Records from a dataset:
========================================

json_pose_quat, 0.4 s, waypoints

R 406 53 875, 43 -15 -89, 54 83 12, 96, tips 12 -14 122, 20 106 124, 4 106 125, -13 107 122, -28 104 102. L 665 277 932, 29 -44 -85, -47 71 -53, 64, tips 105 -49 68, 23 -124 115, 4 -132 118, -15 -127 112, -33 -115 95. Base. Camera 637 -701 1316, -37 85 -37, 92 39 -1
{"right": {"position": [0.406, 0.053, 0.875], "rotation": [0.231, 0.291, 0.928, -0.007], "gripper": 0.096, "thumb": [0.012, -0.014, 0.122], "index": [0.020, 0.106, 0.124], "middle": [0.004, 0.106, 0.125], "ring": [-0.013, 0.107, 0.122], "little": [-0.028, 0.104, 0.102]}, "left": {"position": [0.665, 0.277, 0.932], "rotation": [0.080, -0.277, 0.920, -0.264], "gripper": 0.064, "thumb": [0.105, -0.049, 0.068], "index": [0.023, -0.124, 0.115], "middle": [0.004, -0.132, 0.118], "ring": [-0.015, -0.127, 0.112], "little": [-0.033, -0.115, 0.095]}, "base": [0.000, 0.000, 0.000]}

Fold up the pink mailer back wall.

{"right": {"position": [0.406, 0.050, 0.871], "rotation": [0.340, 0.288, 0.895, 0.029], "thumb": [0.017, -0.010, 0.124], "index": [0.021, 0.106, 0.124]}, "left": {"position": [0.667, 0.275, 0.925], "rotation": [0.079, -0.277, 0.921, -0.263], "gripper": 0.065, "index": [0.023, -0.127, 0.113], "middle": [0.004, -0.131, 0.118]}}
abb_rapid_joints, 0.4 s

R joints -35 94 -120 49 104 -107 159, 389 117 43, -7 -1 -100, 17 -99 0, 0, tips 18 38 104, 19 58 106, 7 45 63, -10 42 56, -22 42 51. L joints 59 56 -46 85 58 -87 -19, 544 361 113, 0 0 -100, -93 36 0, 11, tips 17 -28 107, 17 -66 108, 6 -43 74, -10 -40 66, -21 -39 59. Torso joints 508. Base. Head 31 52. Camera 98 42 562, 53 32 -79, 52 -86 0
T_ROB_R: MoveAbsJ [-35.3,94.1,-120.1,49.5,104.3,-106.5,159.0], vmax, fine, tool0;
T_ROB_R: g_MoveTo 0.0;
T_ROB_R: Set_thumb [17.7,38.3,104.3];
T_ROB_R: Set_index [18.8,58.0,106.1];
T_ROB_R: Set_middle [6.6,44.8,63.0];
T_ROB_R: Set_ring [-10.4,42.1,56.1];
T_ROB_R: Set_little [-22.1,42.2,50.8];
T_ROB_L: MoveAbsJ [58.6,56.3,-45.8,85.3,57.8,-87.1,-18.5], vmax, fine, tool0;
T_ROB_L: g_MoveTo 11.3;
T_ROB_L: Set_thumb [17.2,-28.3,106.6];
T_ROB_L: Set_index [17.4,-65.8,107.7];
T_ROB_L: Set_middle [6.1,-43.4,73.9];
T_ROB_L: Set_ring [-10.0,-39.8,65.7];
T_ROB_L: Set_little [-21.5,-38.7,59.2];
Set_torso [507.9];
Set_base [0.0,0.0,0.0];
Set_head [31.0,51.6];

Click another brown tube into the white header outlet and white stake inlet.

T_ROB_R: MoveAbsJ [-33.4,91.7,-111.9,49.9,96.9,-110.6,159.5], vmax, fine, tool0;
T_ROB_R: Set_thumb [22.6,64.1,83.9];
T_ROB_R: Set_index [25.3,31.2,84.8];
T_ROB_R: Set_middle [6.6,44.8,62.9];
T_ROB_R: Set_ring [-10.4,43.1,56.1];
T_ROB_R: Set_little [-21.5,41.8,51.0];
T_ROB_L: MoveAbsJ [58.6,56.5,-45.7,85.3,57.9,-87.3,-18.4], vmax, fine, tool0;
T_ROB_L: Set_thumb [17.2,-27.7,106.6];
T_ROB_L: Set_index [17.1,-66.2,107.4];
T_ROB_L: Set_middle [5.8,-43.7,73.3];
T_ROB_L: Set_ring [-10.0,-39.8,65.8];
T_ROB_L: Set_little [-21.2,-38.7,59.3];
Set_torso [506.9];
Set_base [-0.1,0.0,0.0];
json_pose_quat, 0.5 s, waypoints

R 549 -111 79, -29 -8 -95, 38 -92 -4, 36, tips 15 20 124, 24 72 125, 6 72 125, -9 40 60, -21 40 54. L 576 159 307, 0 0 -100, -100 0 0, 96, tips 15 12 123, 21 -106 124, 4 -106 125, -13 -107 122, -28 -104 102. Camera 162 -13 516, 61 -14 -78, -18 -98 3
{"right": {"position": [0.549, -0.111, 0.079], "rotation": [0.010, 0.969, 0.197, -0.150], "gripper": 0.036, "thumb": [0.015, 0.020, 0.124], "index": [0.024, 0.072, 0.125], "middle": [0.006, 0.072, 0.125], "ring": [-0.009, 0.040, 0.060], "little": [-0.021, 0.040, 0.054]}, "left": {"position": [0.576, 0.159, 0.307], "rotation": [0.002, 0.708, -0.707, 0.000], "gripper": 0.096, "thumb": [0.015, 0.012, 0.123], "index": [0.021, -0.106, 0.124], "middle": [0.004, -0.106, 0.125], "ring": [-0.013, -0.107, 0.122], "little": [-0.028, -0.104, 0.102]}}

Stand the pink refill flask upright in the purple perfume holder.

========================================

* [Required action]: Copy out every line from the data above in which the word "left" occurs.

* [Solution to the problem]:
{"right": {"position": [0.406, 0.053, 0.875], "rotation": [0.231, 0.291, 0.928, -0.007], "gripper": 0.096, "thumb": [0.012, -0.014, 0.122], "index": [0.020, 0.106, 0.124], "middle": [0.004, 0.106, 0.125], "ring": [-0.013, 0.107, 0.122], "little": [-0.028, 0.104, 0.102]}, "left": {"position": [0.665, 0.277, 0.932], "rotation": [0.080, -0.277, 0.920, -0.264], "gripper": 0.064, "thumb": [0.105, -0.049, 0.068], "index": [0.023, -0.124, 0.115], "middle": [0.004, -0.132, 0.118], "ring": [-0.015, -0.127, 0.112], "little": [-0.033, -0.115, 0.095]}, "base": [0.000, 0.000, 0.000]}
{"right": {"position": [0.406, 0.050, 0.871], "rotation": [0.340, 0.288, 0.895, 0.029], "thumb": [0.017, -0.010, 0.124], "index": [0.021, 0.106, 0.124]}, "left": {"position": [0.667, 0.275, 0.925], "rotation": [0.079, -0.277, 0.921, -0.263], "gripper": 0.065, "index": [0.023, -0.127, 0.113], "middle": [0.004, -0.131, 0.118]}}
{"right": {"position": [0.549, -0.111, 0.079], "rotation": [0.010, 0.969, 0.197, -0.150], "gripper": 0.036, "thumb": [0.015, 0.020, 0.124], "index": [0.024, 0.072, 0.125], "middle": [0.006, 0.072, 0.125], "ring": [-0.009, 0.040, 0.060], "little": [-0.021, 0.040, 0.054]}, "left": {"position": [0.576, 0.159, 0.307], "rotation": [0.002, 0.708, -0.707, 0.000], "gripper": 0.096, "thumb": [0.015, 0.012, 0.123], "index": [0.021, -0.106, 0.124], "middle": [0.004, -0.106, 0.125], "ring": [-0.013, -0.107, 0.122], "little": [-0.028, -0.104, 0.102]}}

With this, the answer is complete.